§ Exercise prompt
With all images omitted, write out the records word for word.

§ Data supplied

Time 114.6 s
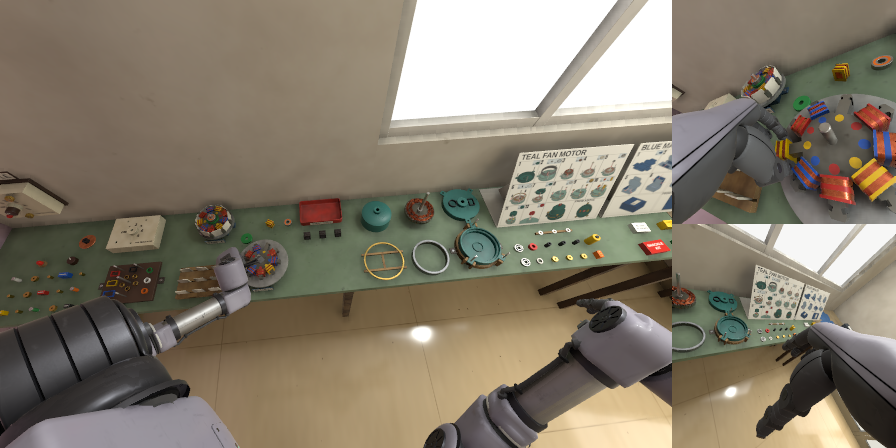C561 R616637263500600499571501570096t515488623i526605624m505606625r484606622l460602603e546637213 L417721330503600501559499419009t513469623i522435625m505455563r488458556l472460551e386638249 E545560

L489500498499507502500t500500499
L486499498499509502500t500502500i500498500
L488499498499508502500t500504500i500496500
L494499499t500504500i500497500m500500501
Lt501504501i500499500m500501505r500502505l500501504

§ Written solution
Time 114.6 s
C561 R616637263500600499571501570096t515488623i526605624m505606625r484606622l460602603e546637213 L417721330503600501559499419009t513469623i522435625m505455563r488458556l472460551e386638249 E545560

L489500498499507502500t500500499
L486499498499509502500t500502500i500498500
L488499498499508502500t500504500i500496500
L494499499t500504500i500497500m500500501
Lt501504501i500499500m500501505r500502505l500501504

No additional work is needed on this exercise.